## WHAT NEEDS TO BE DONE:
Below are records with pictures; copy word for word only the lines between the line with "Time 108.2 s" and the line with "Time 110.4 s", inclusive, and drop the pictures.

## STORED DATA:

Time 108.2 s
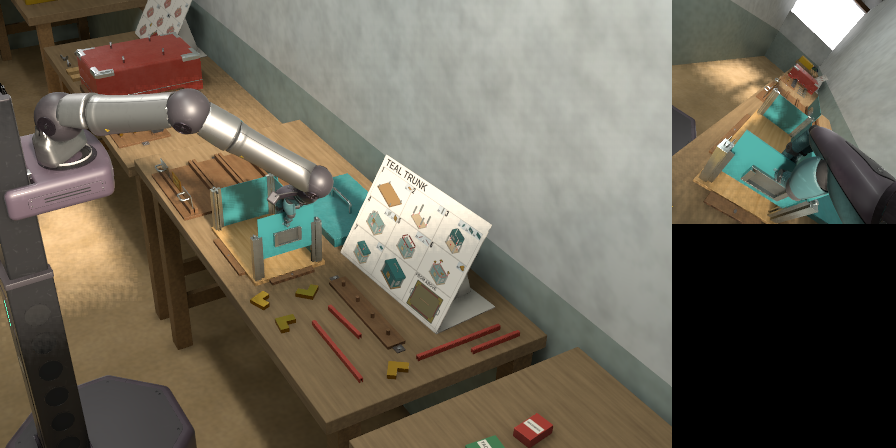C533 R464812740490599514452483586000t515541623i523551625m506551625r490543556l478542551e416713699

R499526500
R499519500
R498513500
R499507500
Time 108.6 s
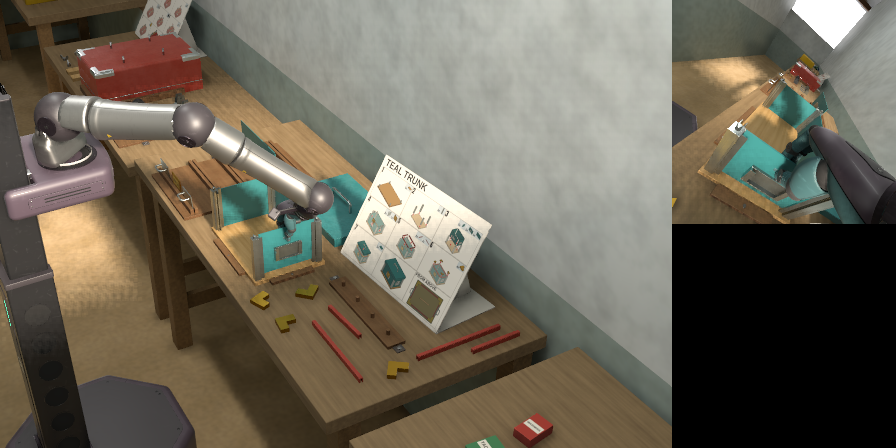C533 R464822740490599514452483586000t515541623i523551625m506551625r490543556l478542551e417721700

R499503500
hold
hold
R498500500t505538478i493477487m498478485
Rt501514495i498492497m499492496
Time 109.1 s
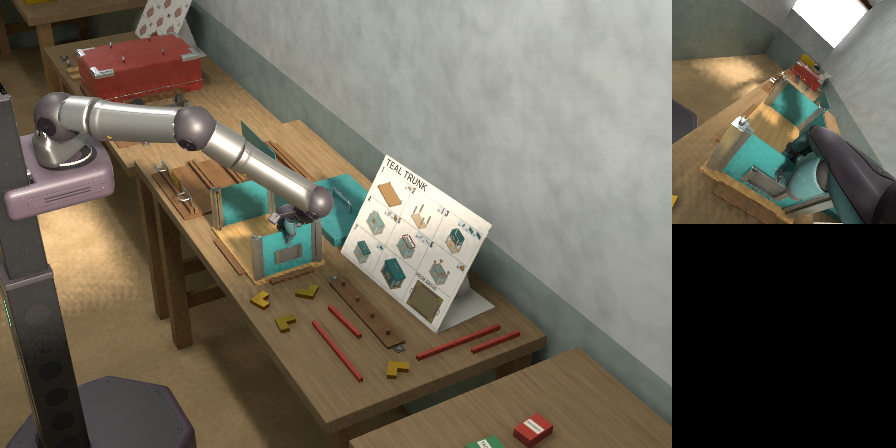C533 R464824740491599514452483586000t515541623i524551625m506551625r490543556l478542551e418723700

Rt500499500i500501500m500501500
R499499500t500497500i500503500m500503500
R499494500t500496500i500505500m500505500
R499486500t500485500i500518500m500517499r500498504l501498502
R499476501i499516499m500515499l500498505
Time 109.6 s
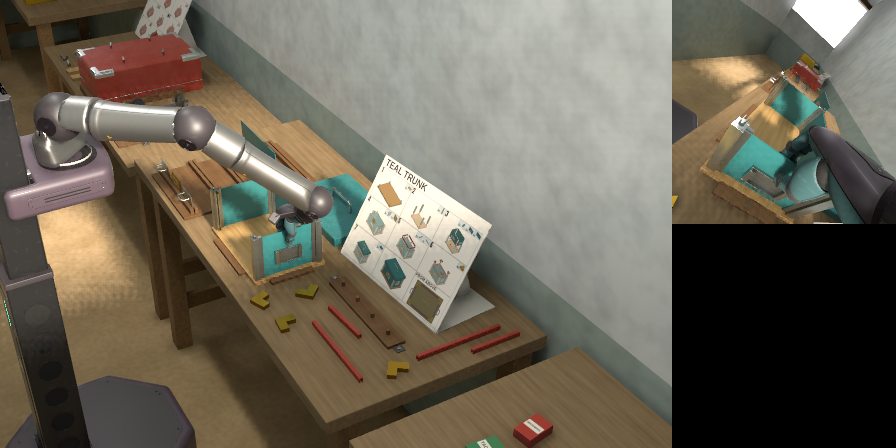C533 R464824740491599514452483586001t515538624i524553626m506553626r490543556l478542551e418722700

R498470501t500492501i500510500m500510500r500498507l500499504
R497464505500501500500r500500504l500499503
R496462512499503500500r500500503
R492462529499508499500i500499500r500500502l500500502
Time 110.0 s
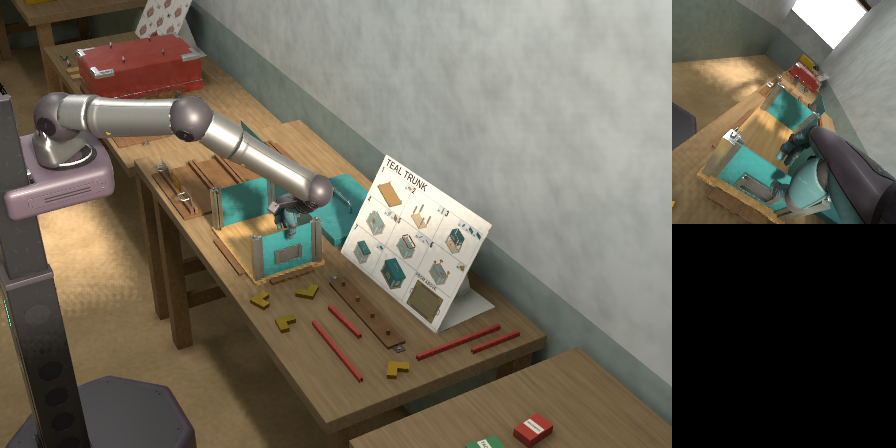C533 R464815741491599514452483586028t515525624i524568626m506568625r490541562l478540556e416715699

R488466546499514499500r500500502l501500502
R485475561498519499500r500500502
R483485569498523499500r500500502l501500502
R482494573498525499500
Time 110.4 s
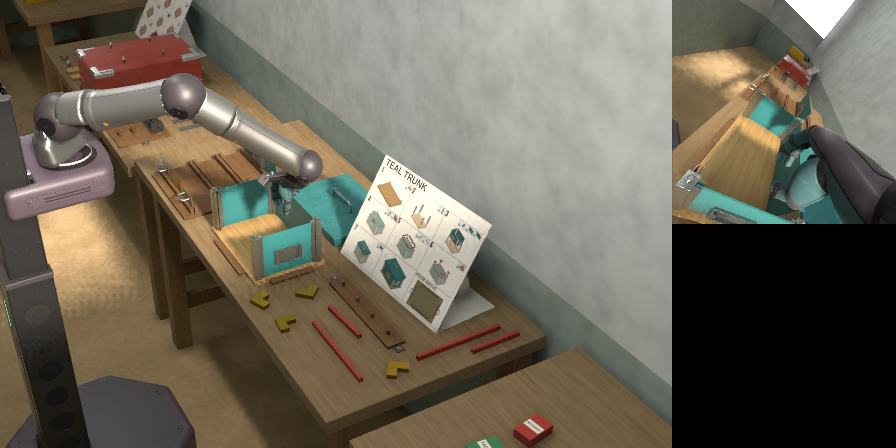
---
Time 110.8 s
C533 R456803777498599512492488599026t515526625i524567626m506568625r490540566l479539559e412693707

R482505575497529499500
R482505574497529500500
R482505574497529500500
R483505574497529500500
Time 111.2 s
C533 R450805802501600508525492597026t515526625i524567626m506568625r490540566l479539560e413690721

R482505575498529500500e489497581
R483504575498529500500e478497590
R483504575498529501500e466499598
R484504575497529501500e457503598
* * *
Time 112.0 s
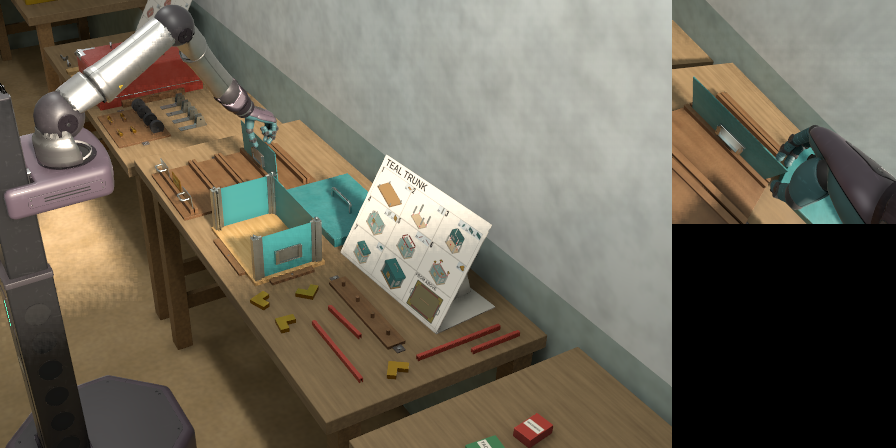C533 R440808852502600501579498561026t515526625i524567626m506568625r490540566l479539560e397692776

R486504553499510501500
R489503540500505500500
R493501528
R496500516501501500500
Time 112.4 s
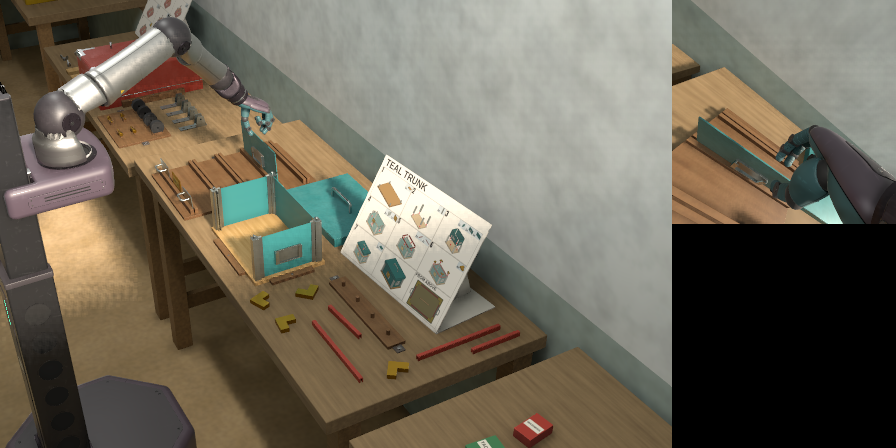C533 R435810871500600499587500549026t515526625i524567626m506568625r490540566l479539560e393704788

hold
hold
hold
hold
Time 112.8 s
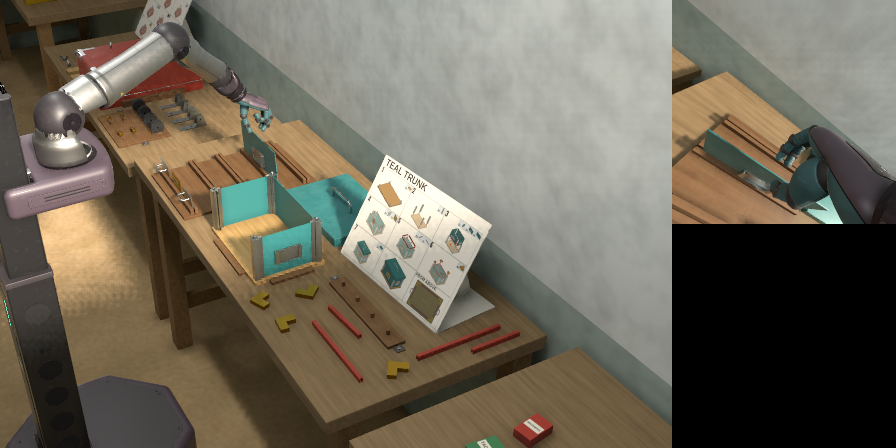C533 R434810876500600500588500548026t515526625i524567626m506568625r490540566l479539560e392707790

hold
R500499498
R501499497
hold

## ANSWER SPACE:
Time 108.2 s
C533 R464812740490599514452483586000t515541623i523551625m506551625r490543556l478542551e416713699

R499526500
R499519500
R498513500
R499507500
Time 108.6 s
C533 R464822740490599514452483586000t515541623i523551625m506551625r490543556l478542551e417721700

R499503500
hold
hold
R498500500t505538478i493477487m498478485
Rt501514495i498492497m499492496
Time 109.1 s
C533 R464824740491599514452483586000t515541623i524551625m506551625r490543556l478542551e418723700

Rt500499500i500501500m500501500
R499499500t500497500i500503500m500503500
R499494500t500496500i500505500m500505500
R499486500t500485500i500518500m500517499r500498504l501498502
R499476501i499516499m500515499l500498505
Time 109.6 s
C533 R464824740491599514452483586001t515538624i524553626m506553626r490543556l478542551e418722700

R498470501t500492501i500510500m500510500r500498507l500499504
R497464505500501500500r500500504l500499503
R496462512499503500500r500500503
R492462529499508499500i500499500r500500502l500500502
Time 110.0 s
C533 R464815741491599514452483586028t515525624i524568626m506568625r490541562l478540556e416715699

R488466546499514499500r500500502l501500502
R485475561498519499500r500500502
R483485569498523499500r500500502l501500502
R482494573498525499500
Time 110.4 s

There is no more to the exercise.